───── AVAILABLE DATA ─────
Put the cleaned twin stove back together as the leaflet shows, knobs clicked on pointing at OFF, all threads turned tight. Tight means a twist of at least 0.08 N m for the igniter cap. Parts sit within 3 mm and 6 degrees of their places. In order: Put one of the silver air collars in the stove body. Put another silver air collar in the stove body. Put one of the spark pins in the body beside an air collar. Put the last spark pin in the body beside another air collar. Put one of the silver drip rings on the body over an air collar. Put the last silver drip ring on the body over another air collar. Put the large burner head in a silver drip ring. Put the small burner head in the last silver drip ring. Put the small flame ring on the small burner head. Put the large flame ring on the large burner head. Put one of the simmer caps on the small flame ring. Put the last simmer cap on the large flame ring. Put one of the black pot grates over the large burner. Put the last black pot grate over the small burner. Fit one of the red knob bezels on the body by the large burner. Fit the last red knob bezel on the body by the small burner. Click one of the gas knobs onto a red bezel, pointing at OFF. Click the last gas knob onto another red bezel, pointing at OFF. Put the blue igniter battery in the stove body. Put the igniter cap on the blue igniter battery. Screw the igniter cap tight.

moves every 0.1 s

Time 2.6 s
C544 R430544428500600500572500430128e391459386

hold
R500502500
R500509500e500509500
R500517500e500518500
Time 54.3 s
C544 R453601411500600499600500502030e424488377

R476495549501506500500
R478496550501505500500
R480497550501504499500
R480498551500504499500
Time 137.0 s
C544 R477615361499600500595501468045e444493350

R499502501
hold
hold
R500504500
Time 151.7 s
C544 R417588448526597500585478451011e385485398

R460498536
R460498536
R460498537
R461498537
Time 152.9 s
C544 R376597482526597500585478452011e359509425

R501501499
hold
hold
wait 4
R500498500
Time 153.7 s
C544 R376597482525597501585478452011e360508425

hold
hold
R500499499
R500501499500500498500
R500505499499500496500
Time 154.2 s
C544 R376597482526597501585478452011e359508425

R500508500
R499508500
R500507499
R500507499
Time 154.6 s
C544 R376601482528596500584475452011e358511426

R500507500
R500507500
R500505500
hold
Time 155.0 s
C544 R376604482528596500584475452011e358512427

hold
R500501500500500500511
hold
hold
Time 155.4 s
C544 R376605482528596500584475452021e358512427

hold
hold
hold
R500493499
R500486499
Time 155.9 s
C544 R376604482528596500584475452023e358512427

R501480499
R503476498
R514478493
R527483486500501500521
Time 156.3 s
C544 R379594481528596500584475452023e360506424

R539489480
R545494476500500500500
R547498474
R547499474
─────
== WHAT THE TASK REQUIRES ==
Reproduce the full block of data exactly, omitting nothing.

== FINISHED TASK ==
Put the cleaned twin stove back together as the leaflet shows, knobs clicked on pointing at OFF, all threads turned tight. Tight means a twist of at least 0.08 N m for the igniter cap. Parts sit within 3 mm and 6 degrees of their places. In order: Put one of the silver air collars in the stove body. Put another silver air collar in the stove body. Put one of the spark pins in the body beside an air collar. Put the last spark pin in the body beside another air collar. Put one of the silver drip rings on the body over an air collar. Put the last silver drip ring on the body over another air collar. Put the large burner head in a silver drip ring. Put the small burner head in the last silver drip ring. Put the small flame ring on the small burner head. Put the large flame ring on the large burner head. Put one of the simmer caps on the small flame ring. Put the last simmer cap on the large flame ring. Put one of the black pot grates over the large burner. Put the last black pot grate over the small burner. Fit one of the red knob bezels on the body by the large burner. Fit the last red knob bezel on the body by the small burner. Click one of the gas knobs onto a red bezel, pointing at OFF. Click the last gas knob onto another red bezel, pointing at OFF. Put the blue igniter battery in the stove body. Put the igniter cap on the blue igniter battery. Screw the igniter cap tight.

moves every 0.1 s

Time 2.6 s
C544 R430544428500600500572500430128e391459386

hold
R500502500
R500509500e500509500
R500517500e500518500
Time 54.3 s
C544 R453601411500600499600500502030e424488377

R476495549501506500500
R478496550501505500500
R480497550501504499500
R480498551500504499500
Time 137.0 s
C544 R477615361499600500595501468045e444493350

R499502501
hold
hold
R500504500
Time 151.7 s
C544 R417588448526597500585478451011e385485398

R460498536
R460498536
R460498537
R461498537
Time 152.9 s
C544 R376597482526597500585478452011e359509425

R501501499
hold
hold
wait 4
R500498500
Time 153.7 s
C544 R376597482525597501585478452011e360508425

hold
hold
R500499499
R500501499500500498500
R500505499499500496500
Time 154.2 s
C544 R376597482526597501585478452011e359508425

R500508500
R499508500
R500507499
R500507499
Time 154.6 s
C544 R376601482528596500584475452011e358511426

R500507500
R500507500
R500505500
hold
Time 155.0 s
C544 R376604482528596500584475452011e358512427

hold
R500501500500500500511
hold
hold
Time 155.4 s
C544 R376605482528596500584475452021e358512427

hold
hold
hold
R500493499
R500486499
Time 155.9 s
C544 R376604482528596500584475452023e358512427

R501480499
R503476498
R514478493
R527483486500501500521
Time 156.3 s
C544 R379594481528596500584475452023e360506424

R539489480
R545494476500500500500
R547498474
R547499474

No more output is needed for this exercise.